This paper asks what it would take to live out VDI’s tenet in the present-day United States, amid authoritarian assaults on many institutions, including higher education, science, and public health, and amid legislative and judicial actions that undermine democratic ideals including academic freedom, freedom of expression, and equal opportunity, all of which are essential for advancing STEM.

Because demographic change threat is a key driver of the present situation, this paper seeks to reckon with white supremacy as a root cause and a force to which engineers ought not bow. Using national data on educational access by race and ethnicity, Slaton’s historical analysis of the color line in 20th century engineering education, social scientific analyses of ideologies of merit, rigor, and depoliticization in STEM education, and commentary on the rise of the alt-right and the anti-DEI movement, this paper seeks to urgently identify new strategies to educate and empower more engineering students, educators and practitioners to face this reality head-on and work for change.

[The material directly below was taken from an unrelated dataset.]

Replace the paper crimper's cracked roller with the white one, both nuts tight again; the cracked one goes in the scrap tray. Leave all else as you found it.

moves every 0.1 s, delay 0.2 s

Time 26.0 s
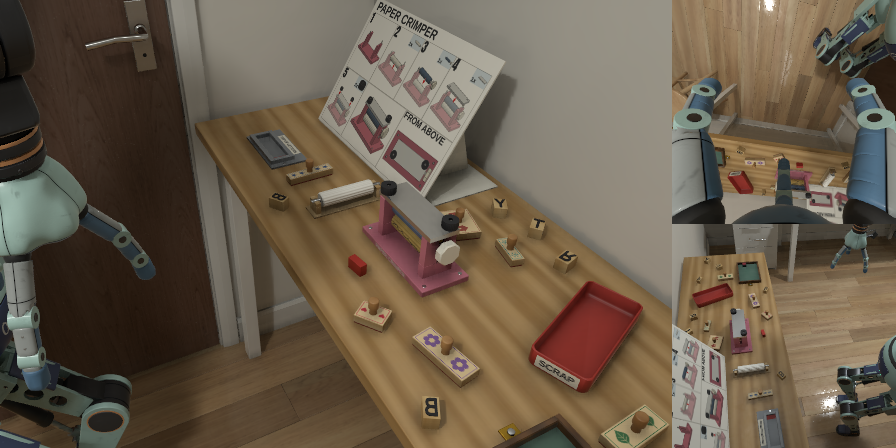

The paper then considers how critical pedagogies can transform engineering education from a practice of compliance to a practice of freedom, drawing on case studies from other countries where engineering education and practice have suffered under authoritarian regimes. We consider how curricula must change to prepare engineers for the present moment, broadly educating engineers in the social and political contexts of their work, and radically strengthening ethics education, professional principles, and practical strategies for engineers to individually and collectively refuse to bow.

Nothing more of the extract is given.